Ao longe, ouvia-se já o repicar o sino da Igreja que, de hora a hora, indicava a toda a aldeia o tempo que lentamente passava.
Na casinha, vivia uma família constituída por sete pessoas: os pais, quatro lindas filhas e a avó, a matriarca, de nome Francisca, senhora de meia idade, que perdera a visão havia anos duma forma estranha, sem qualquer motivo aparente.
Naqueles invernos frios e chuvosos, as crianças ficavam em casa, impedidas de poderem brincar no quintal. Fazia frio e os progenitores tinham receio que viessem adoecer. Se isso acontecesse, seria um problema, os tempos eram difíceis e as dificuldades eram imensas.
Maria, então com cinco anos, olhava a destreza da avó, a sair do quarto e dirigir-se ligeiramente para a cozinha, como se fosse ainda jovem e cheia de genica.
Ali, numa rotina diária, perto do meio dia, ia para junto da lareira e ali se sentava num tosco banquinho de madeira, para se aquecer e preparar a sua parca merenda de todos os dias. Levava a mão ao bolso da sua escura saia rodada, tirava um punhado de batatas, novas e pequenas, e colocava-as sobre as brasas.
- Abençoadas – pensava – são elas que vão dando algum alento à nossa vida.
Ali, junto do braseiro, ouvia o crepitar das brasas que ia atiçando com o abanador de palha já negro pelo calor, para que elas se mantivessem vivas. As batatas, em contacto com o calor, bem depressa se mostravam assadas, apetitosas, convidando a que ainda quentinhas fossem saboreadas. Então, retirava-os para o lado, dava-lhes um pequeno murro, e ei- -las, prontas a serem ingeridas. Descascava-as mesmo ali e ia-as comendo uma a uma.

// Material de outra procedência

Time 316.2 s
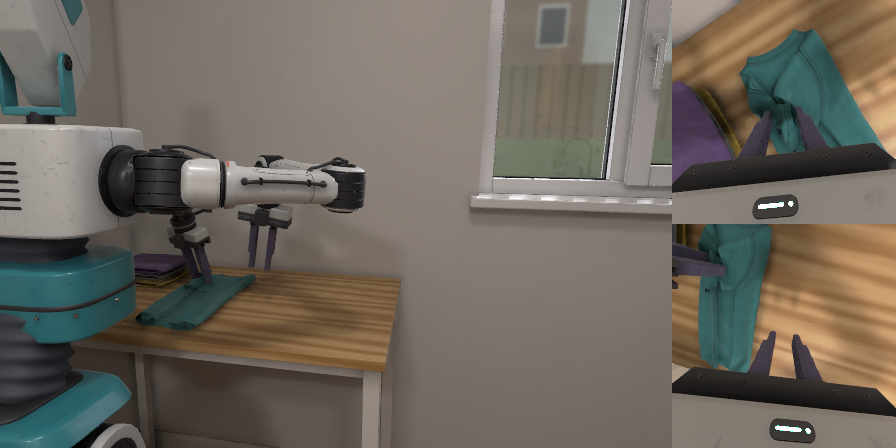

Que belo pitéu! Maria era a sua companheira neste ritual, com quem partilhava aquilo que para si era uma saborosa iguaria.
A mente da menina não parava de se questionar. Como podia a avó, que era cega, fazer tudo aquilo tão descontraidamente? Saber onde encontrar as batatas, acender a lareira, assá-las, retirá-las do fogo… e como as descascava com destreza, até as olhava com cuidado, como se tivesse uma visão normal. Um dia, ganhou coragem e perguntou-lhe: - Como consegues fazer tudo isto, avó? - É a necessidade, Maria, a necessidade permite-nos ir onde às vezes não parece ser possível.

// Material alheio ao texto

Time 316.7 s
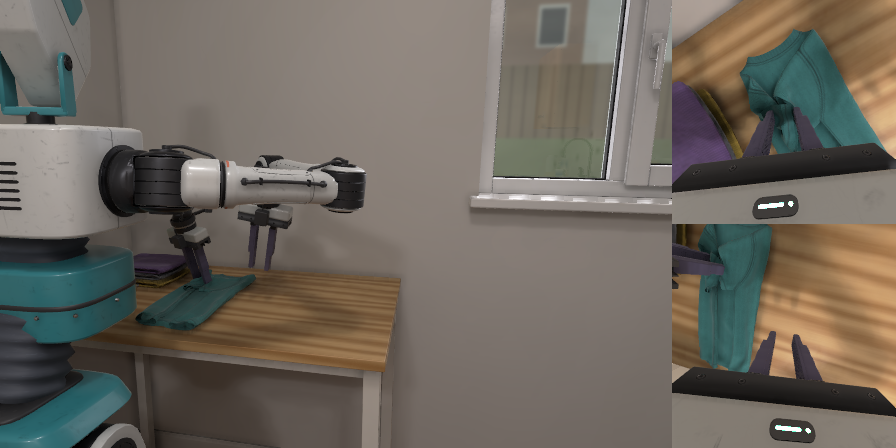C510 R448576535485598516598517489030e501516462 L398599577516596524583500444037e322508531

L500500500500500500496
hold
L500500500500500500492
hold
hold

Cada amanhecer, Francisca cumpria esse ritual. Saía do minúsculo quarto em terra batida e atravessava a casa. Uma vez ou outra tateava com as mãos a velha parede caiada, com a cor já negra pelo tempo. Naquele dia, Maria, logo que a viu sair do quarto, correu em sua direção e perguntou:
- Queres ajuda, avó? Vem, eu levo-te à cozinha – disse, estendendo a mão.
A avó sorriu e respondeu com voz suave e doce: - Obrigada, querida netinha, já estou habituada! - Mas, avozinha, podes cair! Para ti é sempre noite, nem a candeia te vale, avó.
A doce velhinha virou-se para a neta, como se estivesse a vê-la, e disse:
- Vou contar-te um segredo. Maria sorriu. Será que ia ser hoje que iria perceber como a avó conseguia ver no escuro? Ela bem que tentava, por vezes, discretamente, calcorrear a casa com os olhos fechados. Mas não conseguia. Logo, se esbarrava contra tudo o que encontrava pela frente. Só podia ser isso, a avó tinha um segredo que a ninguém revelava.
- Segredo? Conta, sim, conta-me, avó. - Mas antes, vais prometer-me que não o contas a ninguém!
- Prometo, sim, não irei contá-lo nem à minha gatinha tão querida. Conta, avó.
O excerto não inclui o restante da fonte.